In 1894–1895, after suffering defeat against Japan in a war primarily fought over the control of Korea, the Qing government initiated fundamental military reforms and established “New Armies” modeled after the German and Japanese military. One of the main goals was to overcome the alleged physical weakness and lack of martial spirit attributed to Chinese soldiers in particular and to Chinese men in general.
The book examines the cultivation of new soldiers, officers, and civilians through new techniques intended to discipline their bodies and reconfigure their identities as military men and citizens. It shows how the establishment of German-style “New Armies” in China between 1895 and 1916 led to the re-creation of a militarized version of masculinity, which stressed physical strength, discipline, professionalism, martial spirit, and “Western” military appearance and conduct. Although the military reforms did not prevent the downfall of the Qing Dynasty or provide stable military clout to subsequent regimes, they left a lasting legacy by reconfiguring Chinese military culture and re-creating military masculinity and the image of men in China.

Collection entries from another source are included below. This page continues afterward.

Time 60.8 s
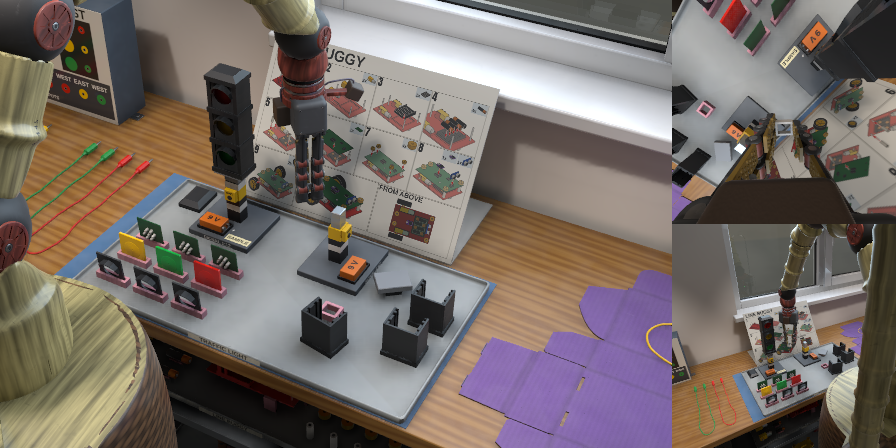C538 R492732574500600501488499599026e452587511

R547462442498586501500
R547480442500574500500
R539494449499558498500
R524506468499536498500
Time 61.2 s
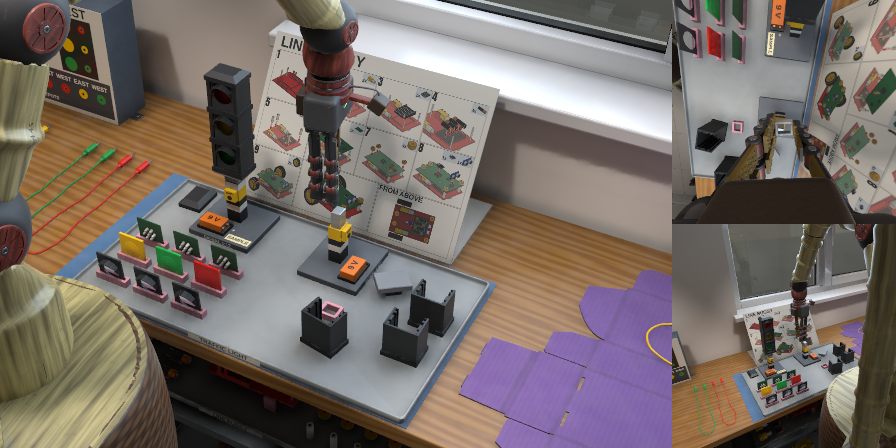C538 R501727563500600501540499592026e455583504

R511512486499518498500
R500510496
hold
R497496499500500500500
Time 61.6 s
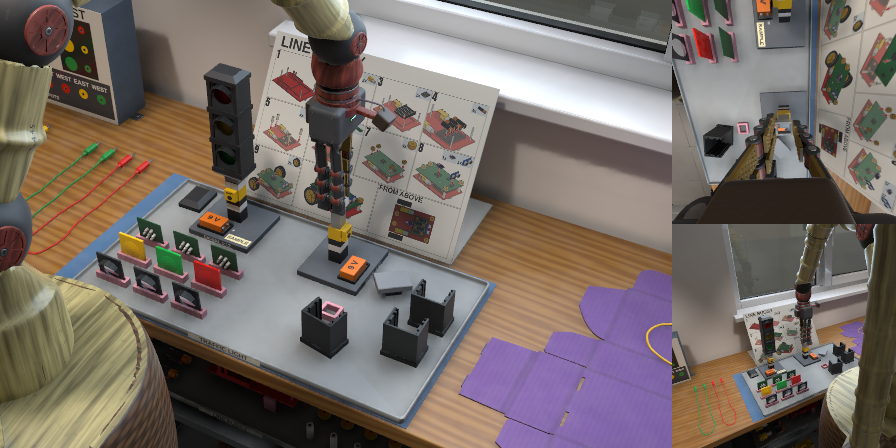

Dr. Nicolas Schillinger is a research fellow of Chinese Studies at Free University Berlin. The new publication is his dissertation, which resulted from his research as a doctoral student at the Cluster in 2013. Schillinger was involved in project A4 “Bureaucracies - The Fascination of Efficiency: Migrating Ideas and Emerging Bureaucracies in Europe and Asia since the Early Modern Era”.
Schillinger’s dissertation “The Body and Military Masculinity in Late Qing and Early Republican China. The Art of Governing Soldiers” was published by independent publisher Rowman & Littlefield.